Christian Groes, professeur et chercheur sur le genre à l’université de Roskilde (grande banlieue de Copenhague), craint aussi que la célébration du pouvoir des organes génitaux masculins ne fasse encore reculer l’égalité femmes-hommes. « Cela perpétue l’idée d’une société patriarcale et normalise une “culture de vestiaires”… qui a été utilisée pour excuser beaucoup de mauvais comportements de la part des hommes. C’est censé être drôle, c’est donc considéré comme inoffensif. Mais ce ne l’est pas », a-t-il confié au quotidien britannique The Guardian.

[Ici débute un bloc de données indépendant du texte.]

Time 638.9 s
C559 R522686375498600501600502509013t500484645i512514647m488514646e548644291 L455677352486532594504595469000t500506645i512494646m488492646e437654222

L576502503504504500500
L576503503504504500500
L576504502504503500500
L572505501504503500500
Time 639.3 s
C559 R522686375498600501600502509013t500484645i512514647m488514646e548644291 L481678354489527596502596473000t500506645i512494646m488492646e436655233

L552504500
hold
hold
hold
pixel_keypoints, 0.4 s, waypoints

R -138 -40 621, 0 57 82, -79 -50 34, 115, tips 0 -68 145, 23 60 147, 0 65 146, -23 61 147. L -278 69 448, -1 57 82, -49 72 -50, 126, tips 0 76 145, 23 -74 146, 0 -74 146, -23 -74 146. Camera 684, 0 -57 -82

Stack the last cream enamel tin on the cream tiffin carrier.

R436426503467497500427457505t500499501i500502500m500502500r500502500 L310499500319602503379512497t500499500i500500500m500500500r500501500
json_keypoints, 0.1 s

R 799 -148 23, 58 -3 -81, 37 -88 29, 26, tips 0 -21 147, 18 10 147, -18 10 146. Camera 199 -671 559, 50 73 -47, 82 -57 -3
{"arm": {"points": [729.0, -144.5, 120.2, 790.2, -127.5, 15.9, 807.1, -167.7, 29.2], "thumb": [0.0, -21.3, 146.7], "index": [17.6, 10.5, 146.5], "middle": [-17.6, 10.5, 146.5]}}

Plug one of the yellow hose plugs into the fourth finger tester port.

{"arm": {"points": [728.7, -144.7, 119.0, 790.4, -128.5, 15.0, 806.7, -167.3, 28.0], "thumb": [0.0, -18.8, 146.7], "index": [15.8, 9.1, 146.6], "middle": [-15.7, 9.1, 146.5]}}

Certains défendent malgré tout Dillermand, comme Erla Heinesen Højsted, une psychologue clinicienne qui travaille avec les enfants :
« L’émission dépeint un homme impulsif et pas toujours en contrôle, qui fait des erreurs – comme le font les enfants –, mais Dillermand […] assume la responsabilité de ses actes. Lorsqu’une femme de l’émission lui dit qu’il doit garder son pénis dans son pantalon, par exemple, il l’écoute. Il est responsable. »

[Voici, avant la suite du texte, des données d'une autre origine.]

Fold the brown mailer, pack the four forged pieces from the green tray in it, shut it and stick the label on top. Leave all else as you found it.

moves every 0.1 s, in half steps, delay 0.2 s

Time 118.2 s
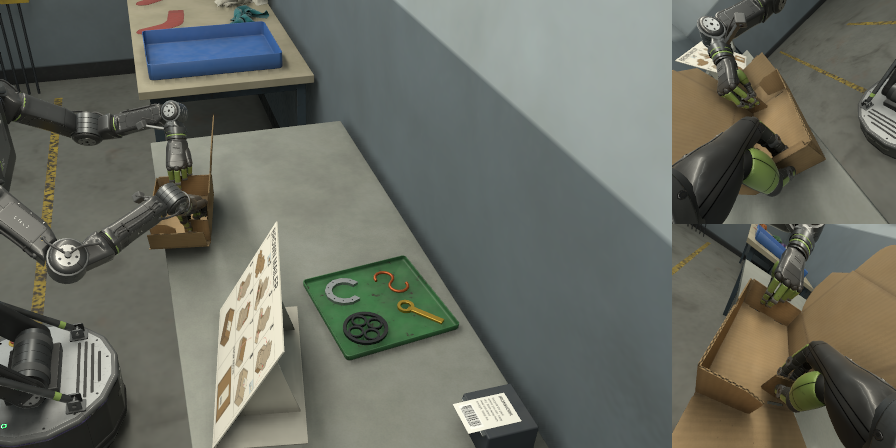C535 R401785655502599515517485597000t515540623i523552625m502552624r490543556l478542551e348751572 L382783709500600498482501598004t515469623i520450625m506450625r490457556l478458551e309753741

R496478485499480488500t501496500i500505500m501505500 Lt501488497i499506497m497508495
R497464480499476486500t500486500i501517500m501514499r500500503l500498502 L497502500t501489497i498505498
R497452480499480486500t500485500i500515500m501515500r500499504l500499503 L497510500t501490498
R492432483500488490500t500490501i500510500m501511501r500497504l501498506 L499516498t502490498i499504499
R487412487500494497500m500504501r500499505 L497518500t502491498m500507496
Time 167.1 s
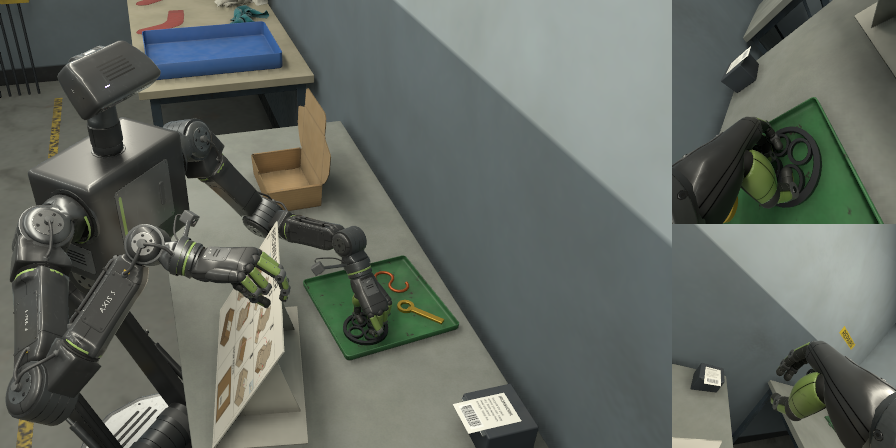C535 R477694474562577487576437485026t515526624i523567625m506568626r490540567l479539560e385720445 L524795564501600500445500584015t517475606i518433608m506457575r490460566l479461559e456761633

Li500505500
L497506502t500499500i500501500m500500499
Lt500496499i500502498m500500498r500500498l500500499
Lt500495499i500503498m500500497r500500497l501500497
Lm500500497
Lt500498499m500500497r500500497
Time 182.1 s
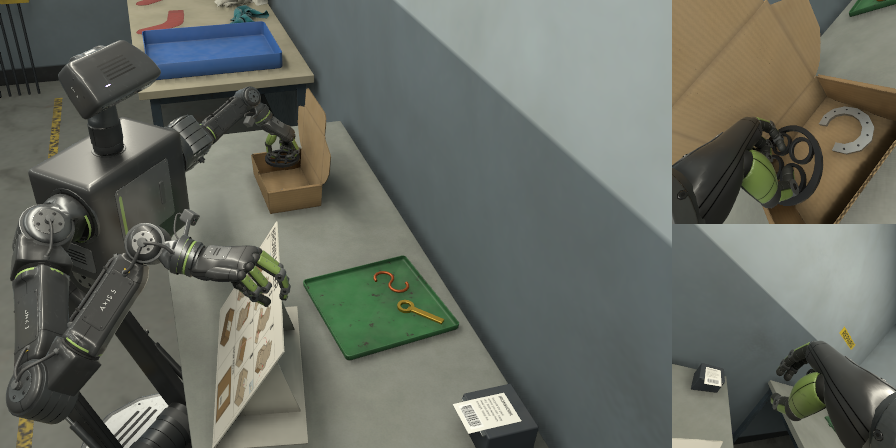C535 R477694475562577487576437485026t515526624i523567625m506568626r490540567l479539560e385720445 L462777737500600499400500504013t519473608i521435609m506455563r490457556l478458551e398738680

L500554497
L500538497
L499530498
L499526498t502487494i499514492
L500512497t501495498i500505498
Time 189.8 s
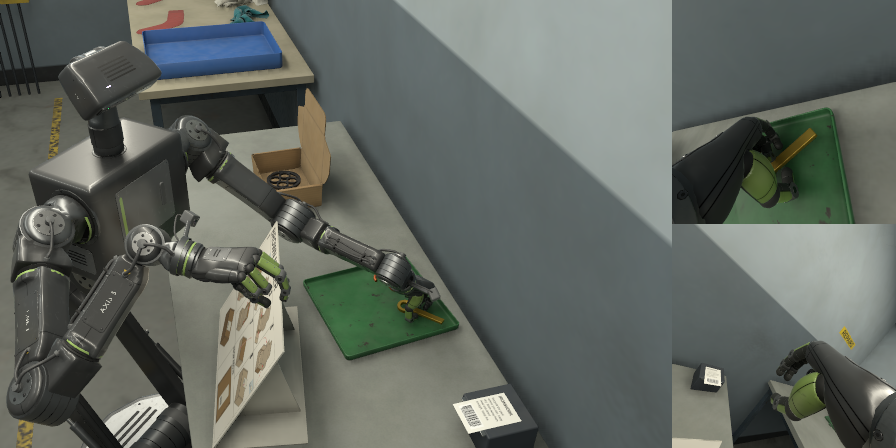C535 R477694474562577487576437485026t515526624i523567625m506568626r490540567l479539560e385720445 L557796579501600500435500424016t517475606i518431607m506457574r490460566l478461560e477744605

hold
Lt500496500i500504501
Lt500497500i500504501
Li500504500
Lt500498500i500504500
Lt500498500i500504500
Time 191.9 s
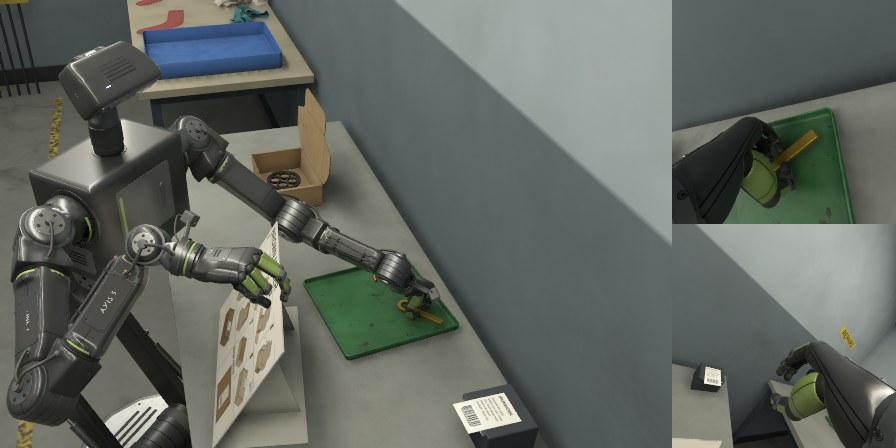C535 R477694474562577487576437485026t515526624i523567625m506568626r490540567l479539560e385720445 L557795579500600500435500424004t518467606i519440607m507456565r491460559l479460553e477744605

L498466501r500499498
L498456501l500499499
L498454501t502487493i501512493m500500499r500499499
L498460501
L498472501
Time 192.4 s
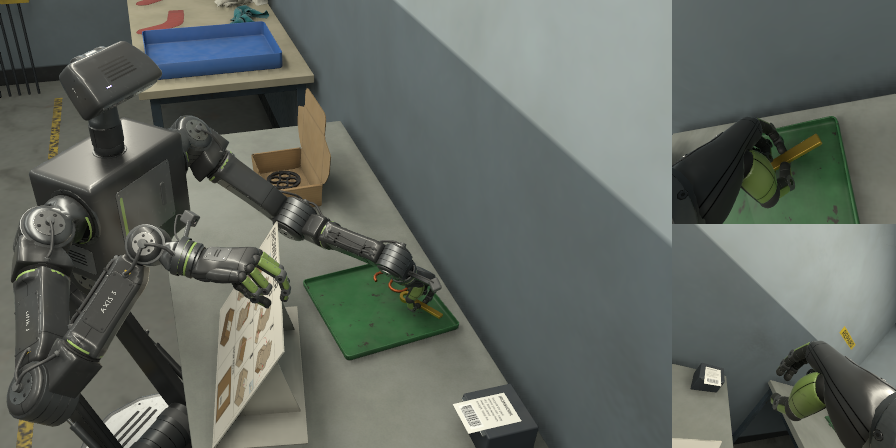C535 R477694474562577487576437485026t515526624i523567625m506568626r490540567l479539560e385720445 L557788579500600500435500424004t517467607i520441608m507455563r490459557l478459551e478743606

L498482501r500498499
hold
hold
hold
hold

La télévision danoise connue pour repousser les limites
Pour montrer qu’ils avaient envisagé les critiques à venir, la société de production Made By Us et le créateur de la série, Jacob Ley, ont fait savoir qu’ils avaient recruté une psychologue pour enfants pour travailler en amont sur le programme, en coopérant avec l’ONG danoise d’éducation sexuelle « Sex & Samfund » (« Sexe et société »).
John Dillermand doit se regarder avec les yeux d’un enfant, est persuadée la pédopsychologue Margrethe Brun Hansen, qui a lu le scénario pour s’assurer que ces derniers n’interprétaient rien de travers, dit-elle sur le site Internet de DR :
« Les enfants plus petits aiment être nus, explorer ce qui les entoure aussi bien qu’eux-mêmes. Ils jouent à des jeux de docteur, s’examinent, et les enfants rient aux éclats quand ils disent “pet” et “pénis”. »
Pour l’instant, la chaîne n’a pas prévu de déprogrammer le dessin animé. Selon la télévision publique danoise Ramasjang, « c’est une tâche importante que de pouvoir raconter des histoires sur le corps ». « Avec la série, nous reconnaissons la curiosité naissante [des jeunes enfants] pour le corps et pour les organes génitaux, ainsi que l’embarras et le plaisir du corps », s’est défendu le groupe dans un communiqué, avant de dire qu’il aurait tout aussi bien pu créer un programme « sur une femme sans contrôle sur son vagin ».
Ce n’est pas la première fois que l’audiovisuel public danois est montré du doigt pour avoir repoussé les limites des programmes pour enfants et pour adolescents, comme le note un article de DR.dk. En 2019, dans l’émission « Ultra jette les vêtements » (« Ultra smider tøjet », en danois), des ados âgés de 11 à 13 ans posaient des questions à propos de corps d’adultes qui posaient nus devant eux. La chaîne DR Ultra défendait ainsi l’idée que cela favorisait l’acceptation de tous les corps. L’émission punk pour enfants « Onkel Rejes Heavyband » avait été au centre des critiques en 2018, tandis que, six ans auparavant, les conservateurs avaient sursauté lorsqu’un personnage de « Gepetto News » avait révélé son amour du travestissement. La télévision danoise n’a pas fini de faire parler d’elle au-delà de ses frontières.